One of the things OP has overlooked as a major theme is apocalypse: something like half or more of the games involve a cataclysm of some kind. This recurring backstory transforms the meaning of "play", because it presents the work of surviving in that scenario as the gameplay. As a text, UFO50 is deeply engaged with and often critical of the claims of The Grasshopper by folding back work and play onto each other like a Möebius strip, making the utopia in Suits' book unachievable.

Chiffon Bola's narrative acts to characterize the apocalypse of UFOSoft itself brought about by Nemuru - instead of work or play, there's simply nothing left.

However.

It's also the case that the gamer grasshopper, by hoarding "eggs", turns into the games preservationist, and therefore is a champion for the next generation. There's a cyclical element in this text - it's not meant to have clean answers saying that someone here is right, because the early UFOSoft is also characterized as an unsustainable venture driven to work through speculative visions, making it doomed in the same way as the grasshopper.
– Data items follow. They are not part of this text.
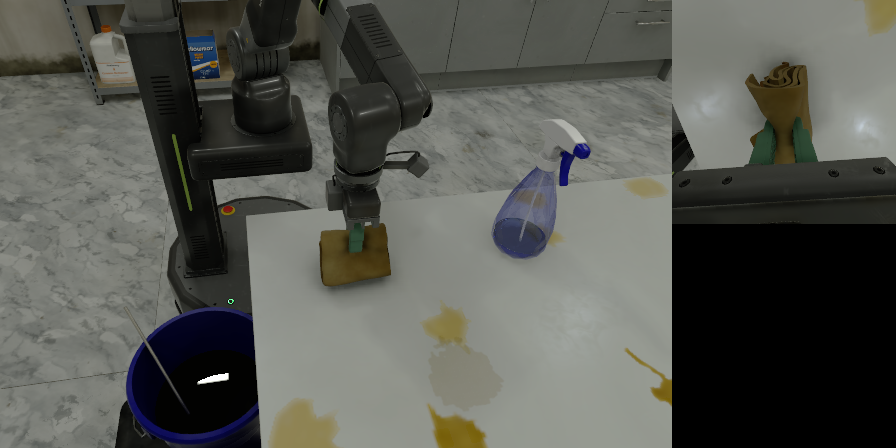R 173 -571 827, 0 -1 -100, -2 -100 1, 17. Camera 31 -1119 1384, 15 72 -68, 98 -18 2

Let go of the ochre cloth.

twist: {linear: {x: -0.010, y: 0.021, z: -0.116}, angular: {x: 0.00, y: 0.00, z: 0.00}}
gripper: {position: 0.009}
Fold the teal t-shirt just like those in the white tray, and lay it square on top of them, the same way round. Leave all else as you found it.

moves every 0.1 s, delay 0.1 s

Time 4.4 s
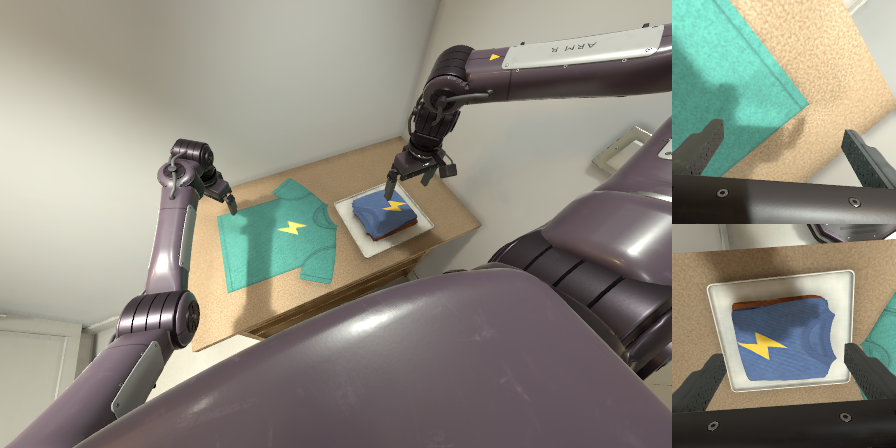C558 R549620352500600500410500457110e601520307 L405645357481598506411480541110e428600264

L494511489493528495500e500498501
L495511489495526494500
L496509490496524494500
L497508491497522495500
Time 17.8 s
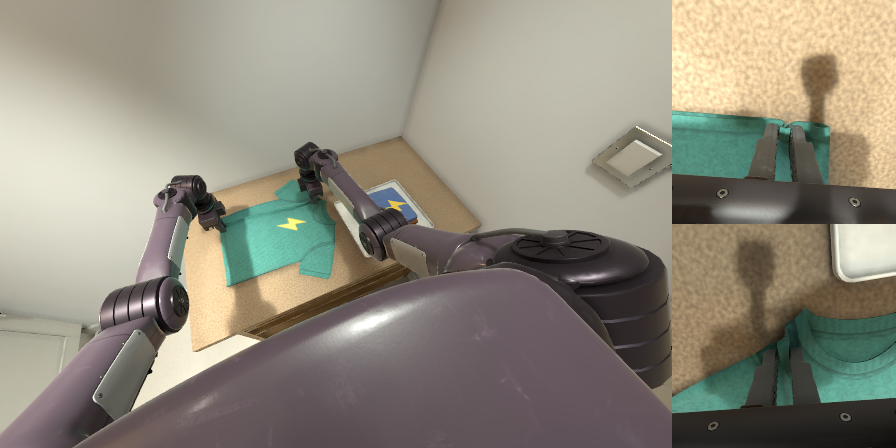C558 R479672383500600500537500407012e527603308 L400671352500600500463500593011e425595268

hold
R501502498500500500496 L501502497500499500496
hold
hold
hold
Or in other words, UFO50 is a meme about Gamergate(a mated worker ant that can reproduce sexually).
Originally posted by Triplefox:
The Aesop parable is a direct inspiration for Bernard Suits' work of philosophy, The Grasshopper: Games, Life, and Utopia, which is featured in the text of UFO50's metanarrative. Tao Nemuru's ideas are drawn from the actual book: the grasshopper of the book makes a lengthy argument for why it is so important to value play even when it means starving. Nemuru's motive can be explained from the philosophy alone: if play is important over all else, then he cannot properly value "the work that generates play", which is the thing that UFOSoft is doing. Instead he presumes that play is some kind of zero-sum object that must be collected and hoarded. In this respect Nemuru could be called a representative of "the gamers" - pure consumers who never contribute back. The aliens do not have to be the primary invention here, they are a pragmatic way to support the belief in play.

One of the things OP has overlooked as a major theme is apocalypse: something like half or more of the games involve a cataclysm of some kind. This recurring backstory transforms the meaning of "play", because it presents the work of surviving in that scenario as the gameplay. As a text, UFO50 is deeply engaged with and often critical of the claims of The Grasshopper by folding back work and play onto each other like a Möebius strip, making the utopia in Suits' book unachievable.

Chiffon Bola's narrative acts to characterize the apocalypse of UFOSoft itself brought about by Nemuru - instead of work or play, there's simply nothing left.

However.

It's also the case that the gamer grasshopper, by hoarding "eggs", turns into the games preservationist, and therefore is a champion for the next generation. There's a cyclical element in this text - it's not meant to have clean answers saying that someone here is right, because the early UFOSoft is also characterized as an unsustainable venture driven to work through speculative visions, making it doomed in the same way as the grasshopper.

Or in other words, UFO50 is a meme about Gamergate(a mated worker ant that can reproduce sexually).

That's actually a REALLY interesting way of looking at it! I still feel like the evidence is strong for some kind of weird alien stuff, but from this perspective it feels very possible that the 'alien singularity' could perhaps be a bit more metaphorical than my initial theory suggested (though i still firmly believe that it exists in SOME way). I kinda wish I had more to say on this, but it covers a lot of ground.

I will note that, as I clarified in another reply, I didn't intend to make Nemeru or Nemuru or however it's spelled out to be 'evil', though I did probably give that vibe. At worst I believe he's misguided and possibly somewhat delusional. The only character that comes across as traditionally villainous is the manager, between his cruel and frenzied nature and also plausibly car-based murder.
Hesti Jan 13 @ 4:26pm 
Interesting, I don't have much to say about it. I finished Miasma Tower and didn't notice anything about a murder coverup.